A TEENAGER who has committed more than 60 offences in the last three years has been jailed for two years for threatening police with a knife.

Daniel Beadsworth, 19, of The Close, Clayton-le-Moors, has committed offences across East Lancashire including Accrington, Blackburn and Burnley despite being made subject to an ASBO in May 2005.

In his latest offences he sparked a call out to the Armed Response Unit after confronting officers with a large knife and saying: “Don’t come near me or I will use it.”

Burnley Crown Court heard that officers responded after Beardsworth lay in the road in front of a takeaway delivery car, then hit and kicked the driver, Zulfiquar Ali, claiming he had run him over.
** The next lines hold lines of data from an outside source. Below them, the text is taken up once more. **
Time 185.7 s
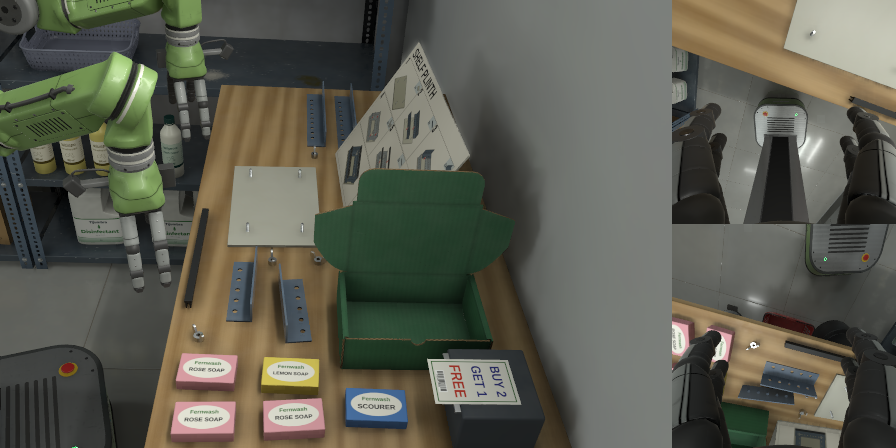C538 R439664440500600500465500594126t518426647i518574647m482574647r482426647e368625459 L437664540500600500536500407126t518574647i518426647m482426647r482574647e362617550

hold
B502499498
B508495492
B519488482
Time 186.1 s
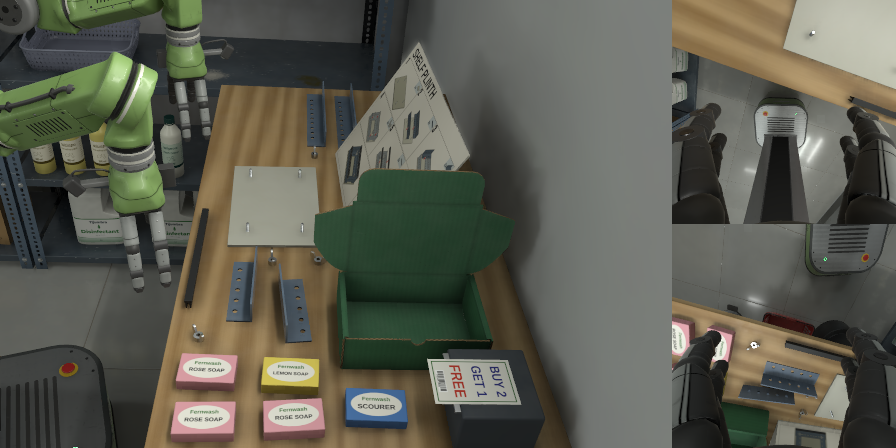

Police went to his house and, after they were threatened, tried to immobilise him with Pava spray.

They failed and eventually had to let him leave the house, still carrying the knife.

He was eventually found by specialist armed-response officers and a police dog, hiding under a lorry and still holding the knife.

After his arrest, he spat at police officers as they tried to talk to him.

During his court hearings, Beardsworth also admitted a separate offence of stealing a £400 engagement ring from a customer while fitting windows at their home in Burnley.

He was caught when the couple fitted cameras, having suspected him when cash had also gone missing.

The court heard he had been working for a joinery firm run by his grandfather, who had been instrumental in bringing him up, but that he stole to buy cannabis, amphetamine and drink, and had "lost"

his teenage years, having spent almost five years in detention.

His record contains repeated convictions for theft, burglary, criminal damage and breaches of his ASBO, with incidents all over East Lancashire, but mainly in Hyndburn.

In court, Beardsworth admitted affray, possessing a knife, two counts of common assault and breaching his anti-social behaviour order, as well as the theft.

Recorder Patrick Field QC, passing sentence, said his behaviour was irritating and pathetic, and that the defendant had a total lack of respect for authority.

PC Brett Jackson, of Blackburn Police, was one of the officers who went to Beardsworth’s home after his attack on the delivery driver.

He said: “He was just not a nice lad at all. Some people you can talk to even when they’re in that sort of state, but not Beardsworth - he was a menace.”